Allergie aux protéines de lait de vache : Quand le problème est « dans » le biberon

Avant l’âge de deux ans, les œufs, le poisson et le lait sont considérés comme les principales causes d’allergies alimentaires et avant l’âge d’un an, c’est le lait qui en est l’agent majeur.

 

En effet, l’allergie aux protéines au lait de vache (APLV), appelée aussi intolérance aux protéines de lait de vache, est l’allergie alimentaire la plus fréquente chez les bébés avant la diversification alimentaire. Elle peut se manifester dès les premiers biberons ou être plus latente et se révéler plus tardivement mais heureusement qu’il s’agit d’une situation transitoire qui finit par disparaître vers l’âge de 3 ans dans la majorité des cas. Ceci dit, dans 20% des cas, cette allergie peut être rebelle, persistante et s’associer plus tard à d’autres types d’allergies alimentaires, à une rhinite allergique ou plus gravement à un asthme.

 

Pourquoi certains enfants sont allergiques au « lait » ?

 

Les protéines du lait, dont le nombre avoisine la trentaine, sont toutes potentiellement allergisantes. Mais celles qui sont le plus fréquemment incriminées sont la caséine et la bétalactoglobuline. Ces dernières sont à l’origine d’une sensibilisation au niveau des intestins du nourrisson ce qui engendre la cascade des troubles digestifs bien connus par les mamans.

 

Quels sont les signes qui accompagnent cette allergie ?

 

En plus des troubles digestifs qui représentent plus de la moitié des manifestations cliniques, les signes cutanés et respiratoires représentent respectivement 30% et 19% des tableaux cliniques rencontrés.

 

Une à deux heures après le biberon surviennent des vomissements, des selles liquides, voire de la diarrhée et une urticaire. Chez les enfants plus âgés, des douleurs abdominales, une toux persistante ou carrément un tableau d’asthme sont décrits.

 

Pour authentifier l’APLV, le meilleur test reste celui de l’éviction-réintroduction qui consiste, comme son nom l’indique, en la suppression du lait pour que les signes cliniques disparaissent puis en sa réintroduction pour voir réapparaître ces symptômes. Il faut toutefois savoir que ce test, potentiellement dangereux, doit impérativement être réalisé dans une structure hospitalière équipée des moyens nécessaires pour la réanimation et sous stricte surveillance médicale, car la littérature rapporte tout de même des cas de mort subite de nourrissons en rapport avec une allergie cataclysmique.

 

Comment faire face à cette allergie ?

 

Bien entendu, le meilleur aspect thérapeutique repose sur l’éviction des protéines lactées et c’est au praticien de prescrire les produits de remplacement appropriés à l’état clinique et nutritionnel du bébé. C’est au médecin également de décider de l’âge et des modalités de la réintroduction du lait. D’après les statistiques, une allergie à une protéine de lait mettrait 12 mois pour disparaître naturellement.

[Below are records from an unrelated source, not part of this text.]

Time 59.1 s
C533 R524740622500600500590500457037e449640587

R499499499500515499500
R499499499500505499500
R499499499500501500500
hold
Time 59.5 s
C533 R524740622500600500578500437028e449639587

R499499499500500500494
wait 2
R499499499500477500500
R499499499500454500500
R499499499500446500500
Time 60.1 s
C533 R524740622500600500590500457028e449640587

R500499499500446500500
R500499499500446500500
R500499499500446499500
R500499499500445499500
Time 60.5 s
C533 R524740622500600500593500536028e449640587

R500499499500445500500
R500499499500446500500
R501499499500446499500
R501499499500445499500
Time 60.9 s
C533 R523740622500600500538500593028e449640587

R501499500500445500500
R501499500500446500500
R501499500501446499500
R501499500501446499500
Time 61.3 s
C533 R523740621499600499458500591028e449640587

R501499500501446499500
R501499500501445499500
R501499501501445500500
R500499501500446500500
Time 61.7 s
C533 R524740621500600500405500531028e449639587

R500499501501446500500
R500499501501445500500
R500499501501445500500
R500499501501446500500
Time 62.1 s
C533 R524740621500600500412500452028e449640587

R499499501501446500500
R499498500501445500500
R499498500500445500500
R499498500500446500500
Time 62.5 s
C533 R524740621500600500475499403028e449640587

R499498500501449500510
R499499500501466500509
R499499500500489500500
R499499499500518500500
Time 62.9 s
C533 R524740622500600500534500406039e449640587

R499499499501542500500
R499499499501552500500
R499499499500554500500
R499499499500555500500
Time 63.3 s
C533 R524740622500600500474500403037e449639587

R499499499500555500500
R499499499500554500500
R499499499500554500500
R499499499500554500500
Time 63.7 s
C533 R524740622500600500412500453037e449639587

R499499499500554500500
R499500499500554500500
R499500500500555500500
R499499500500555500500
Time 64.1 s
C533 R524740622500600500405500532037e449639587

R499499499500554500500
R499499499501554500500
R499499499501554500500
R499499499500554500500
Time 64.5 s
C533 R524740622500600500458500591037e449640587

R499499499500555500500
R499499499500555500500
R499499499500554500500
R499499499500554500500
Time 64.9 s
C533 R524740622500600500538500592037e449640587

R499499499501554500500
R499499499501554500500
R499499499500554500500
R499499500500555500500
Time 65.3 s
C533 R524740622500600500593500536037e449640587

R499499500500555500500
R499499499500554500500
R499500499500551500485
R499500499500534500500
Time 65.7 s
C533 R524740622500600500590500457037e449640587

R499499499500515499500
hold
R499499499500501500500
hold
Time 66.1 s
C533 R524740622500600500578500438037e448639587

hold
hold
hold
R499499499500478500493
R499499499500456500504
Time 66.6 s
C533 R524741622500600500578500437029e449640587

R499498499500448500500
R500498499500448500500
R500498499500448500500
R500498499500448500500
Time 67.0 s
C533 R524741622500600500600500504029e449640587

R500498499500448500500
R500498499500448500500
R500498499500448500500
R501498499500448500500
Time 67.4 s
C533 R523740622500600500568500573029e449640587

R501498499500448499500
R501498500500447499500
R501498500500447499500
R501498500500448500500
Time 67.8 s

Afin de minimiser ce risque d’allergie qui ne cesse de s’accroître, l’allaitement maternel exclusif jusqu’à l’âge de 6 mois est fortement conseillé et une diversification alimentaire suivra passé ce délai. Il est également recommandé de retarder l’introduction du blanc d’œuf du poisson et de l’huile d’arachide, soit après la première année.